Little did film buffs know, but during the entire Cold War there was a thriving film industry in East Germany that was every bit as accomplished as the German Democratic Republic’s (GDR) vaunted athletics program. While the athletes had the Olympics to exhibit their feats, the state-financed film industry labored in obscurity. Now many of those East German films, some 500 of them, have their own showcase right here at UMass in the form of a study center and archives.

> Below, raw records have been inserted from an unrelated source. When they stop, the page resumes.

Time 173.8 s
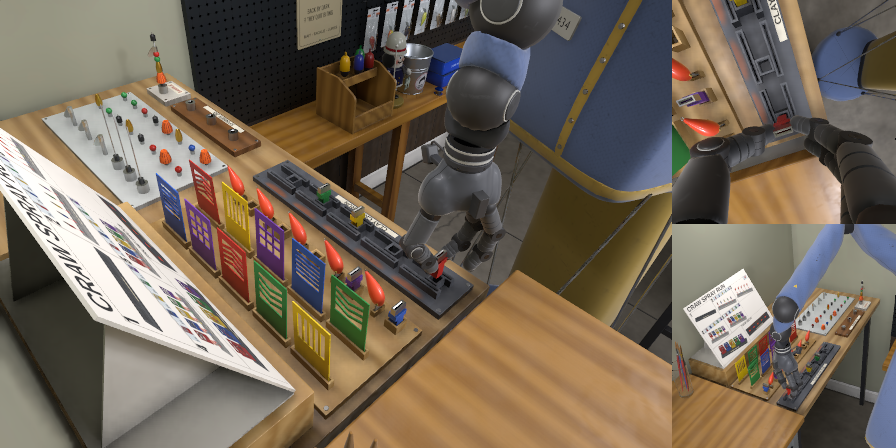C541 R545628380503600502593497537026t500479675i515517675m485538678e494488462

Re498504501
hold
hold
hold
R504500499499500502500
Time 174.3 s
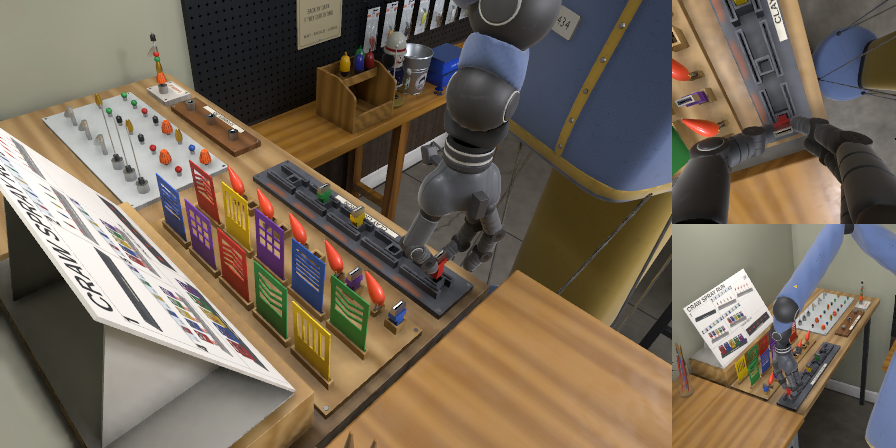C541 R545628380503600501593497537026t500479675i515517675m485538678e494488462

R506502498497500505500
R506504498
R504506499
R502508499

Thanks to the persistence of Barton Byg, of the Department of Germanic Languages and Literature, the collection of GDR films resides in the UMass Deutsche Film-Aktiengesellscaft (DEFA) Film Library, the only center outside Europe devoted to the so-called “Film Rouge” of the former East Germany.
Byg became interested in DEFA in 1975 as a film student. “Here were these East German films,” he says, “as important as anything in West German cinema, and they were being totally ignored. I became fascinated with what they revealed about socialism and the contradiction between utopian ideals and the repressiveness of Stalinism.”


Coming from a country and a political system that viewed itself as an underdog, the DEFA films took the opposite angle from many Hollywood movies. A good example is the prolific cowboy and Indian genre in East Germany, which produced a spate of “strudel westerns” filled with fake saguaro cactuses, heroic Indian stands, war-painted German actors, and greedy capitalist cowpokes. The East German westerns invariably took the side of the Native Americans, usually focusing on true incidents in which the Indians emerged victorious. Virtually unknown in this country at a time when the good, the bad, and the ugly Italian westerns of Clint Eastwood were all the rage, the DEFA horse operas were seen and enjoyed by millions behind the Berlin Wall.


Now that East German films have been projected through the rubble of communism and found a showcase at UMass, the inevitable has happened. Hollywood, perhaps the ultimate symbol of capitalist excess, is raiding the DEFA films for its fertile archives of stories. For instance, DEFA’s best-known film, “Jacob the Liar,” is presently being remade with a big Hollywood budget and Robin Williams as the star. It is the black-humored story of a man with a rich imagination whose lies get him into a passel of trouble when he lives in a Jewish ghetto in Poland.


Professor Byg believes “Jacob the Liar” is only a beginning, as people descend upon the DEFA Film Library at UMass looking for inspiration – begged, borrowed or otherwise. “There’s lots more to be discovered,” he says. “Both artistically and about the Cold War.”